Introduce the basic usage and basic grammar of inline assembly to beginners through two scenes

Source: Internet
Author: User
Keywords Beginners basic usage basic grammar inline assembly
Tags advanced applied basic basic grammar basic usage beginners can find code

For c++/c++ programmers, inline assembler is not a new feature that can help us make the most of our computing power. However, most programmers rarely have the opportunity to actually use this feature. In fact, inline compilations serve only specific requirements, especially when it comes to advanced high-level programming languages.

This article describes two scenarios for the IBM Power processor architecture. Using the examples provided in this article, we can find out where the inline assembler is applied.

Scenario 1: Better libraries

C + + programming languages support logical operations. In this case, the http://www.aliyun.com/zixun/aggregation/6579.html "> user use bit as the base unit." The user has written an algorithm to calculate the number of digits occupied by a 32-bit variable.

Code A: Calculate the number of digits occupied

inline int bit_taken (int data) {taken = 0;04 while (data) {1]; taken++;07}08 return taken;0 3 ·

This code shows how to work with loops and shift operations. If the user compiles code with the highest level of optimization (-O3 applies to GCC,-O5 for XLC), the user may find that some optimizations (such as expansion, constant data propagation, and so on) are automatically completed and can generate the fastest code in the world.
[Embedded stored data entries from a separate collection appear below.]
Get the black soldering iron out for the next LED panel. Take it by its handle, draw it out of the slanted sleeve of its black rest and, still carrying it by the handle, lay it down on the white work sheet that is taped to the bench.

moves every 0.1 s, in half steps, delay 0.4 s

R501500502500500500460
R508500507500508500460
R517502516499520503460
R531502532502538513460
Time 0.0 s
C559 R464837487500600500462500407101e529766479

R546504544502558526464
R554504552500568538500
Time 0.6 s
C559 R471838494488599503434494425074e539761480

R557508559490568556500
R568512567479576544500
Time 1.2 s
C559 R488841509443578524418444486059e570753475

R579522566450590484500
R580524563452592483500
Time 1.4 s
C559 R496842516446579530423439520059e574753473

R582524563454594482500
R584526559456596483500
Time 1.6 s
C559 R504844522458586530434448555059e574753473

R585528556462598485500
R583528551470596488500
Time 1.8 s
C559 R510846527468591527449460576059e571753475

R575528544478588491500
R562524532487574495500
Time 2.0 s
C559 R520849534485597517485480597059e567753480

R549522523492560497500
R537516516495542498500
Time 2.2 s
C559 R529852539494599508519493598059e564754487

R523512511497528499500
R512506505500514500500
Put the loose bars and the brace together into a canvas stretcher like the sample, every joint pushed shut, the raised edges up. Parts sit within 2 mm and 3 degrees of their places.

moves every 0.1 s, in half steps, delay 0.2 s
But the basic idea of the algorithm has not changed.

Description of the list A:CNTLZW

CNTLZW (Count leading zeros Word) directive

Objective

In the future, the number of leading zeros of the source universal registers is put into a universal register.

The CNTLZW instruction can get the number of leading zeros. We take the number 15 as an example, the binary is represented as 0000, 0000, 0000, 0000, 0000, 0000, 0000, and 1111,CNTLZW will tell you that there are 28 leading zeros in total. After a rethink, the user decides to simplify its algorithm, as shown in code B.
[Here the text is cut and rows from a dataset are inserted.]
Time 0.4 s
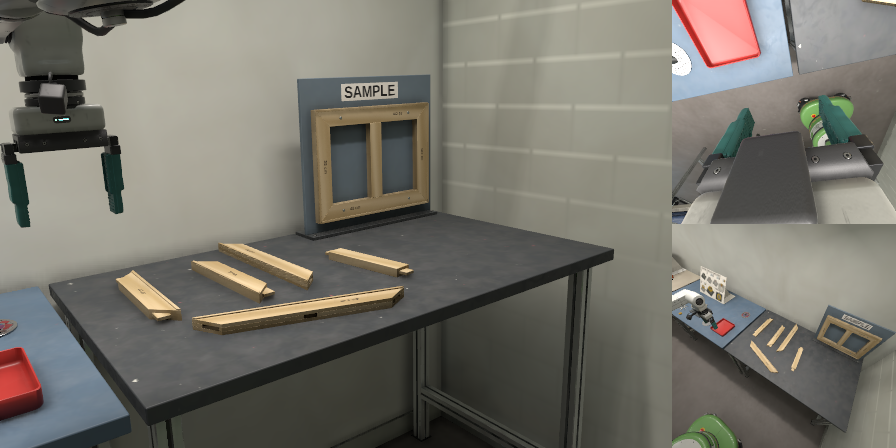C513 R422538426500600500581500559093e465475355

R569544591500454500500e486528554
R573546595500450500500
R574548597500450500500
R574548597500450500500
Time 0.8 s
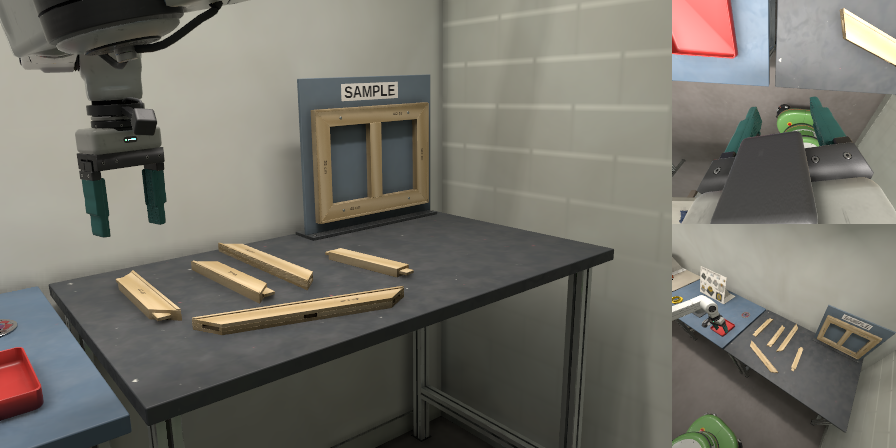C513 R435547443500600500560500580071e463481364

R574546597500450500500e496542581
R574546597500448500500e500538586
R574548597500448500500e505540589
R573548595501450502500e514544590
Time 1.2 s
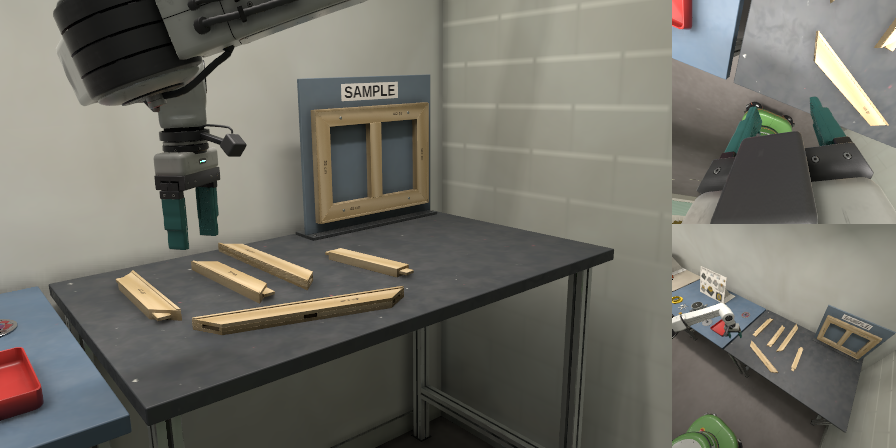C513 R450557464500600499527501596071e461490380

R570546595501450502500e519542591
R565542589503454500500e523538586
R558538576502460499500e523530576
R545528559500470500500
Code B: Calculate the number of digits occupied by the inline assembly

#ifdef __arch_ppc__02 Inline int bit_taken (int data) {int taken;05 asm ("CNTLZW%0,%1\n\t": "=b" (Taken) Modified: "B" ( data); sizeof (data) * 8–taken;10}11 #else ... #endif

Macros with name __arch_ppc__ only wrap new code that applies to the PowerPC schema. Compared to code A, the new code has removed all loops or shifts. Then, the user may be pleased to see the performance of the Bit_taken improved. It runs faster on PowerPC. Also, application-bound Bit_taken even perform better.

This story does not only show that the user can improve his algorithm with rich instructions, but also that inline assembly is the best helper to improve performance. By embedding assembly code into C + +, you can minimize the effort of users to modify code.

Related Article

Contact Us

The content source of this page is from Internet, which doesn't represent Alibaba Cloud's opinion; products and services mentioned on that page don't have any relationship with Alibaba Cloud. If the content of the page makes you feel confusing, please write us an email, we will handle the problem within 5 days after receiving your email.
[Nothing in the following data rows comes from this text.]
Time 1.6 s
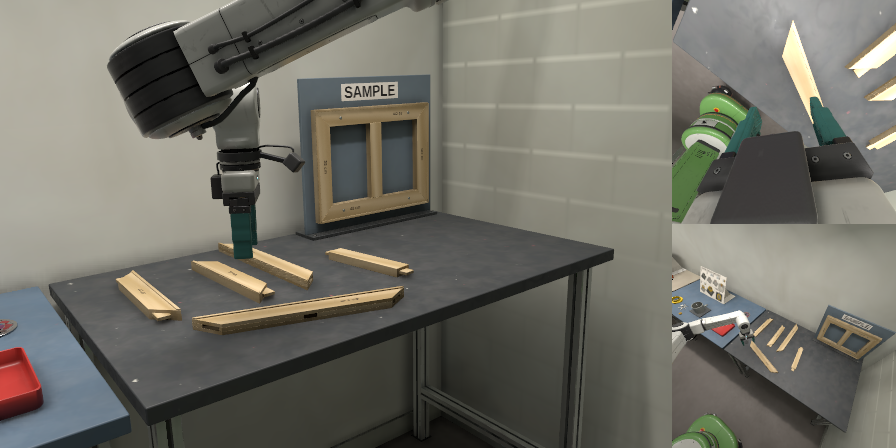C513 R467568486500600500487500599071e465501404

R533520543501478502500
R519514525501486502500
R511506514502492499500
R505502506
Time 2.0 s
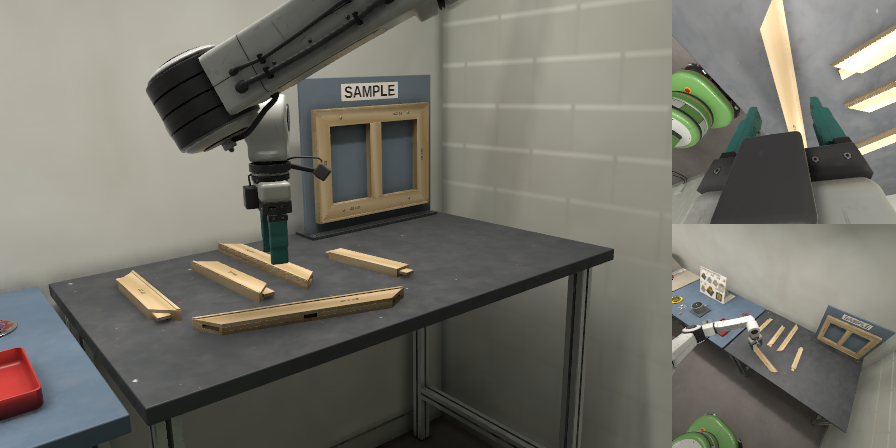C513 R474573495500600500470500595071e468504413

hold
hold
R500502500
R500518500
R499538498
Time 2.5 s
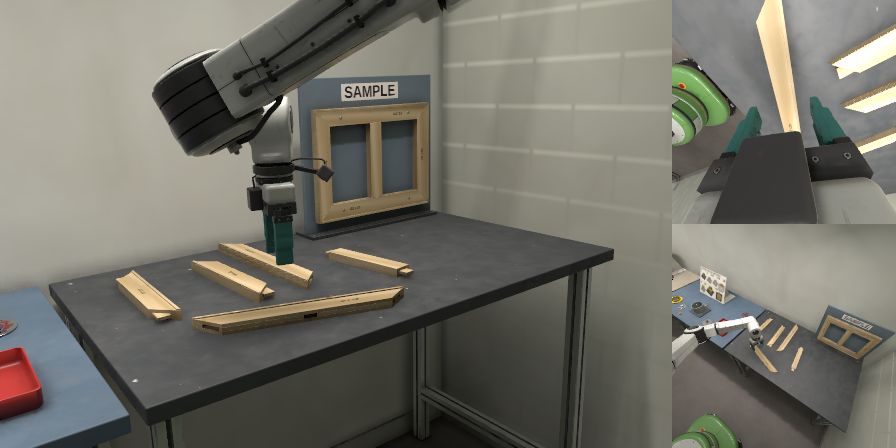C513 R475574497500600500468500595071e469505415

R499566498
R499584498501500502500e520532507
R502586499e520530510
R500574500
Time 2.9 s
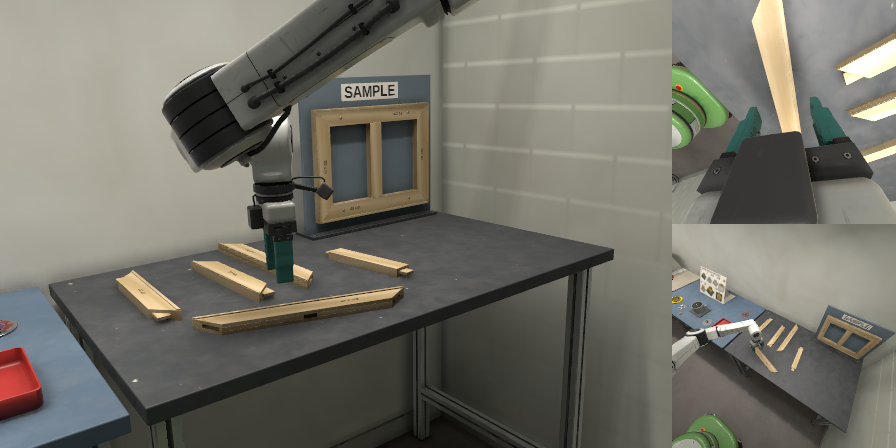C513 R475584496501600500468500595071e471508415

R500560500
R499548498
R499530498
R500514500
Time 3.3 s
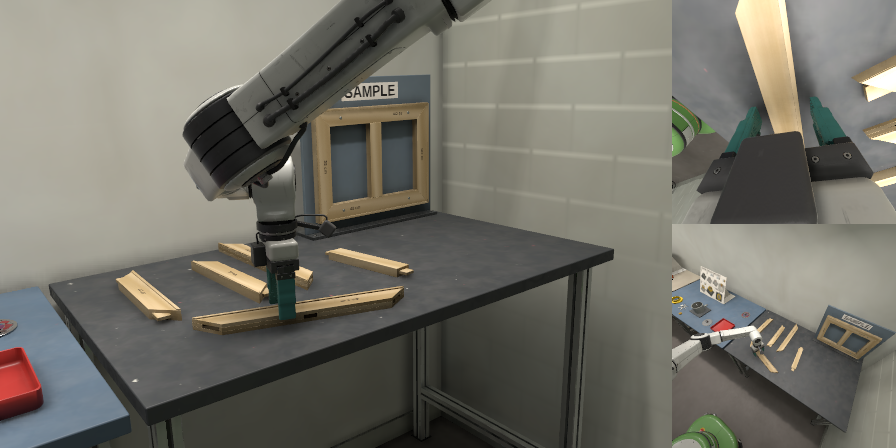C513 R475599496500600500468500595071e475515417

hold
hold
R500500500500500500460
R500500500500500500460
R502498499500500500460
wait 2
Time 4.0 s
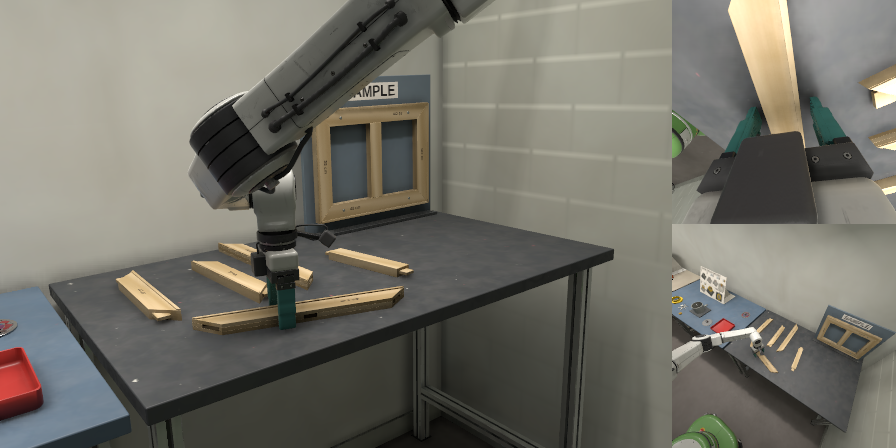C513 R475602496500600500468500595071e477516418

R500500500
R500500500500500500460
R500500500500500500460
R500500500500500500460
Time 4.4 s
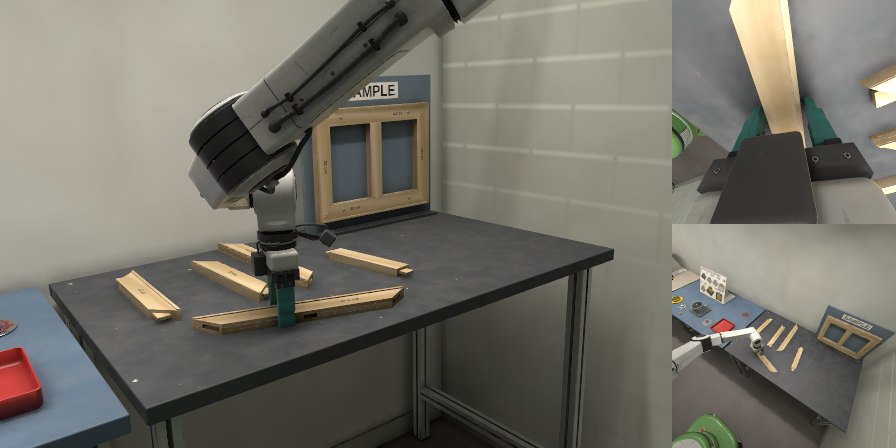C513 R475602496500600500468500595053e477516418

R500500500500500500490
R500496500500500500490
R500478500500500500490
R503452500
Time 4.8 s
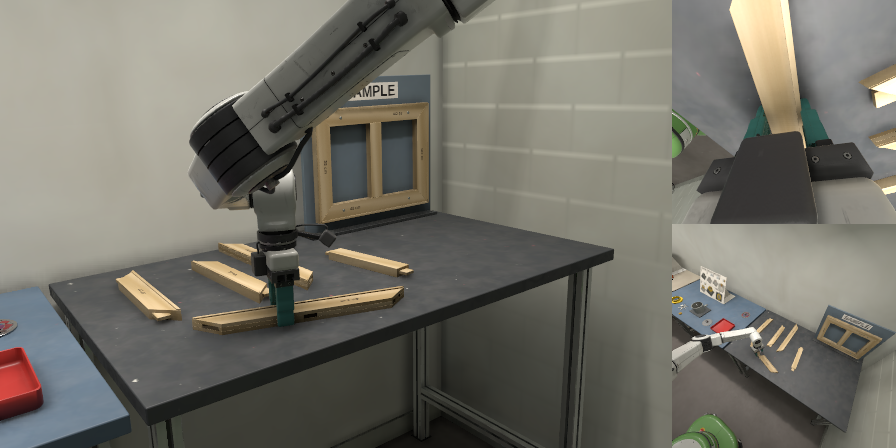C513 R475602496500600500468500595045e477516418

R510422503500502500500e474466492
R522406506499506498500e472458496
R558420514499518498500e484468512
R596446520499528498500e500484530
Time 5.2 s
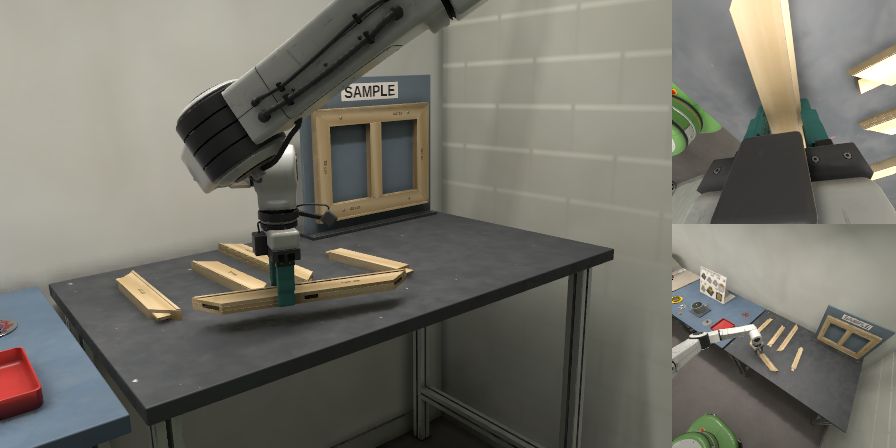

If you find any instances of plagiarism from the community, please send an email to: info-contact@alibabacloud.com and provide relevant evidence. A staff member will contact you within 5 working days.

A Free Trial That Lets You Build Big!

Start building with 50+ products and up to 12 months usage for Elastic Compute Service

  • Sales Support

    1 on 1 presale consultation

  • After-Sales Support

    24/7 Technical Support 6 Free Tickets per Quarter Faster Response

  • Alibaba Cloud offers highly flexible support services tailored to meet your exact needs.